Furthermore, the inhibition of riboflavin uptake by CrEL may decrease the antioxidant effect through the glutathione redox cycle or other possible mechanisms such as conversion of reduced riboflavin to the oxidized form.19–21) The antioxidant effect by riboflavin might play a role in preventing neurotoxicity.

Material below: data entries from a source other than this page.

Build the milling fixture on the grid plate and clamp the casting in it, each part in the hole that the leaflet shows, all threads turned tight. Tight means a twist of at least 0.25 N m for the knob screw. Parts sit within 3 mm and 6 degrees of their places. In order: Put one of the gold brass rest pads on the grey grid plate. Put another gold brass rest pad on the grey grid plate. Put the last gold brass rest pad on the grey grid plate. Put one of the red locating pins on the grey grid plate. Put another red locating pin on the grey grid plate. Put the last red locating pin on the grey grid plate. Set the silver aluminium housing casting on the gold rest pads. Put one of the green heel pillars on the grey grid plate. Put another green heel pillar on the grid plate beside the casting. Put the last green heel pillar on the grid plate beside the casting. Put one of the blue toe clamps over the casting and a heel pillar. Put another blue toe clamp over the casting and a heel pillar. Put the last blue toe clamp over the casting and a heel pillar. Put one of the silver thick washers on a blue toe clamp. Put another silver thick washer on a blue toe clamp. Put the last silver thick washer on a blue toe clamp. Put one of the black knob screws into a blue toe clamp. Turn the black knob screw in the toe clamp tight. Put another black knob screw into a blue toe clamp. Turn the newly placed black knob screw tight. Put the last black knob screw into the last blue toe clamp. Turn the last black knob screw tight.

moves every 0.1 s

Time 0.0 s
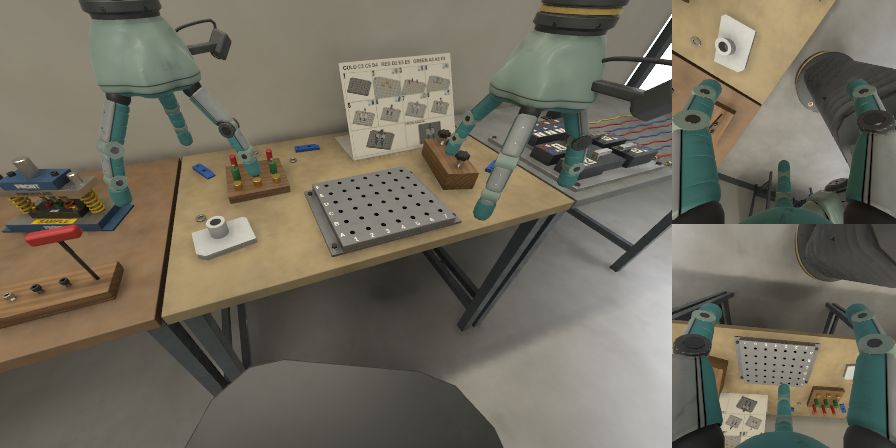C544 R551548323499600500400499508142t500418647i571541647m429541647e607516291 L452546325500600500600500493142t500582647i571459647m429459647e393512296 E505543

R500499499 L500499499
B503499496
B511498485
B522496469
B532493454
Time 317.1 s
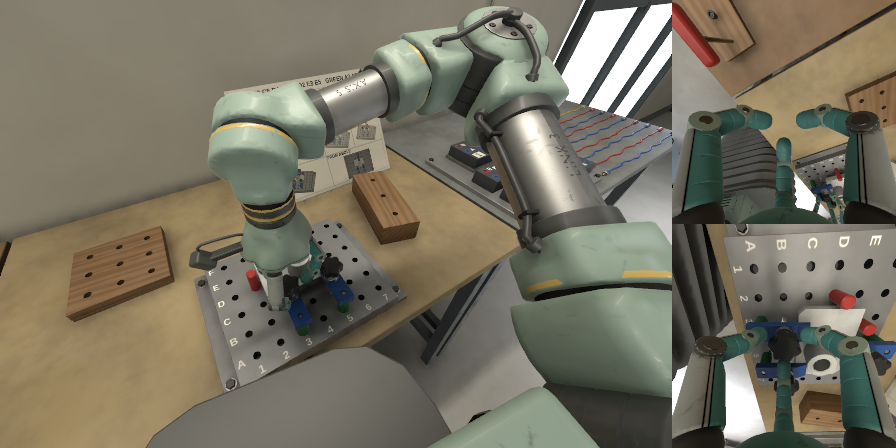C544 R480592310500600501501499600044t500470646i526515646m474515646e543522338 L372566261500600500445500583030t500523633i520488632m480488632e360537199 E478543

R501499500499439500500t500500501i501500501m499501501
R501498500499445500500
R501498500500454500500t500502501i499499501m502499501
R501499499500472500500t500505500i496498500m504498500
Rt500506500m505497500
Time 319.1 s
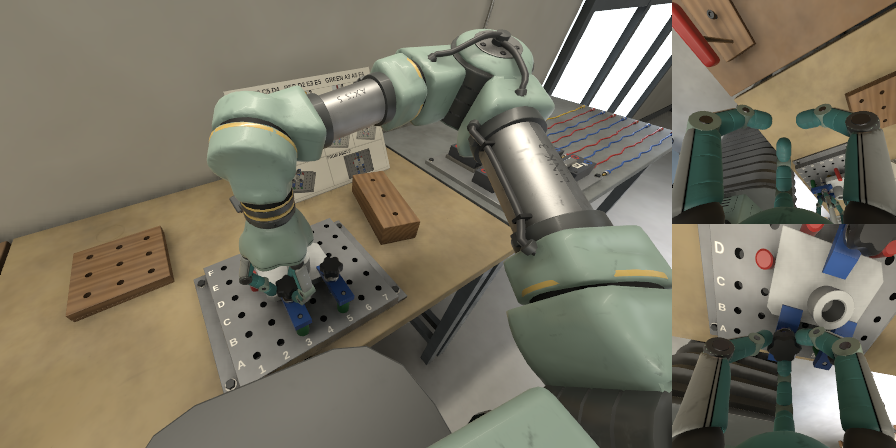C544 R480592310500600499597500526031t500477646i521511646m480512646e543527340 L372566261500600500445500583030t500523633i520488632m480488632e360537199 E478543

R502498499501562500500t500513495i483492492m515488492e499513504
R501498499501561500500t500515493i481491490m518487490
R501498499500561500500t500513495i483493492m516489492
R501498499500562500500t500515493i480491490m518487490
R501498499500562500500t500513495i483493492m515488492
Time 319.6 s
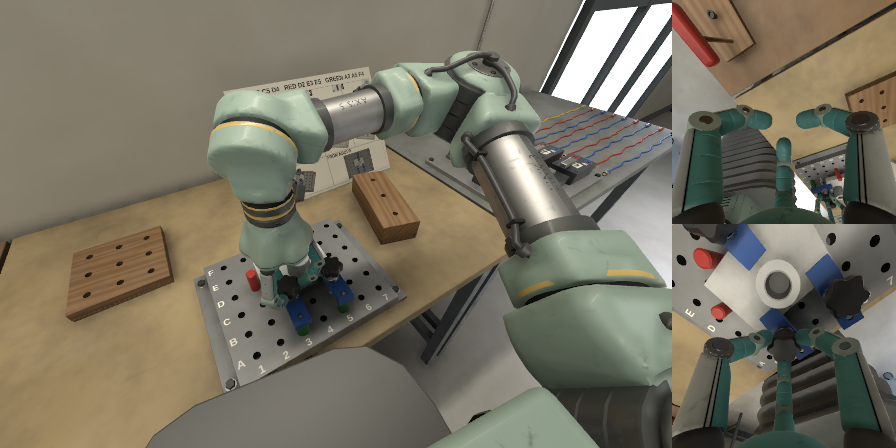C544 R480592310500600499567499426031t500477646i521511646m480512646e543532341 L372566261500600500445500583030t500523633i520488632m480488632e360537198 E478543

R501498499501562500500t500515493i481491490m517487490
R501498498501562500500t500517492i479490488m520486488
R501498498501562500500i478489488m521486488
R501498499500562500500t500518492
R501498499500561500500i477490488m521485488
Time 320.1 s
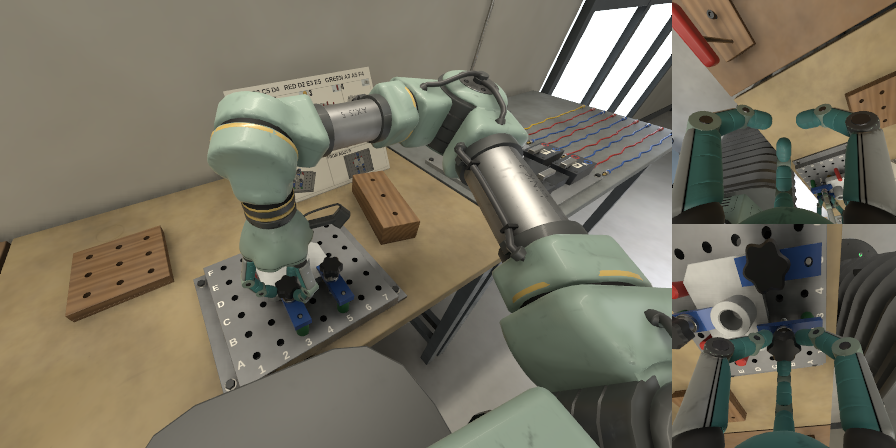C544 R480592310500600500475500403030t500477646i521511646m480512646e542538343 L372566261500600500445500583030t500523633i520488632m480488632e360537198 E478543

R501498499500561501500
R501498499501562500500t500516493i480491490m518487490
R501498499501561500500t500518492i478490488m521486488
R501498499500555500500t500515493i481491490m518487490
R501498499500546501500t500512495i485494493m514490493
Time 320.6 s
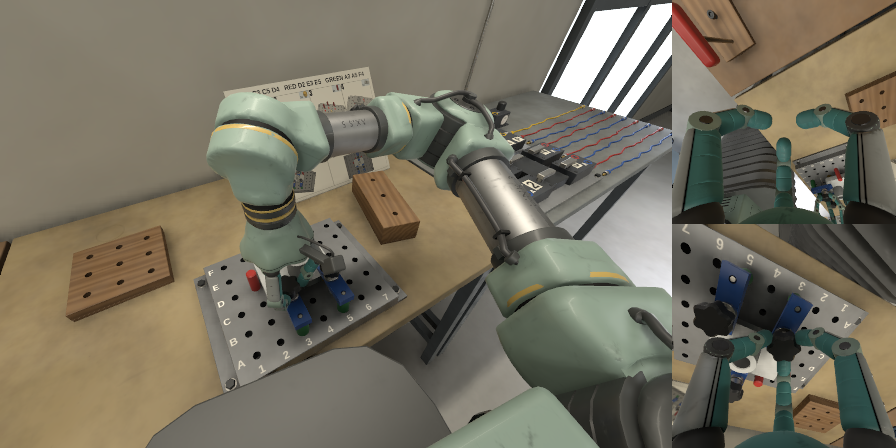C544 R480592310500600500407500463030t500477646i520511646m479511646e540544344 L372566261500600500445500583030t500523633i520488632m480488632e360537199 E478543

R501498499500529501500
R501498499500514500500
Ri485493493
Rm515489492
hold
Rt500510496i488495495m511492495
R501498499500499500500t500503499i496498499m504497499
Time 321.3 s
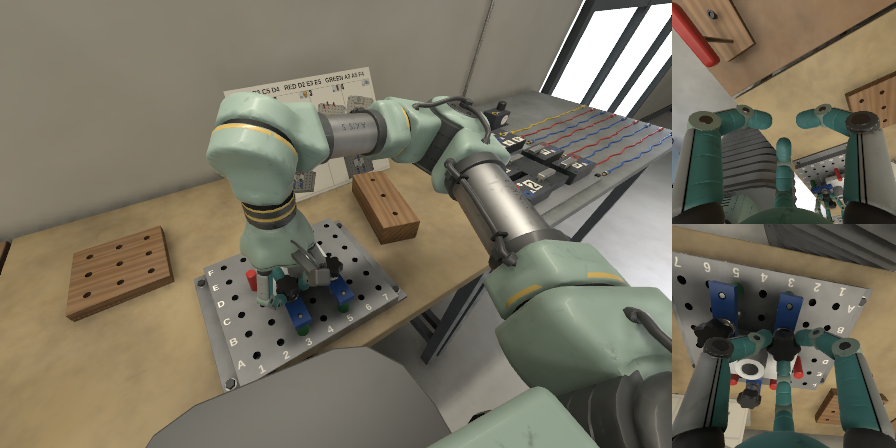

It still remains unclear whether CrEL specifically inhibits SLC52A2, suppresses global transporter functions, or disrupts the cell membrane.13) SLC52A2 mutation is the cause of Brown–Vialetto–Van Laere (BVVL) syndrome. Supplementation of riboflavin in patients improves the symptoms of axonal peripheral neuropathy.22) Investigation of the mechanism involved in paclitaxel-induced neuropathy may provide evidence for the management of BVVL syndrome with riboflavin.
In conclusion, CrEL is a candidate as an inhibitor of the riboflavin transporter SLC52A2. Supplementation of riboflavin has the potential to prevent neurotoxicity induced by paclitaxel dissolved in CrEL, because riboflavin is a coenzyme in mitochondria and antioxidant. Further investigation is needed to show that inhibition of riboflavin uptake contributes to the mechanism of peripheral neuropathy caused by paclitaxel in CrEL, and that riboflavin improves mitochondrial dysfunction and oxidative stress leading to the neuropathy.
We thank Mitchell Arico for editing a draft of this manuscript.
The authors declare no conflict of interest.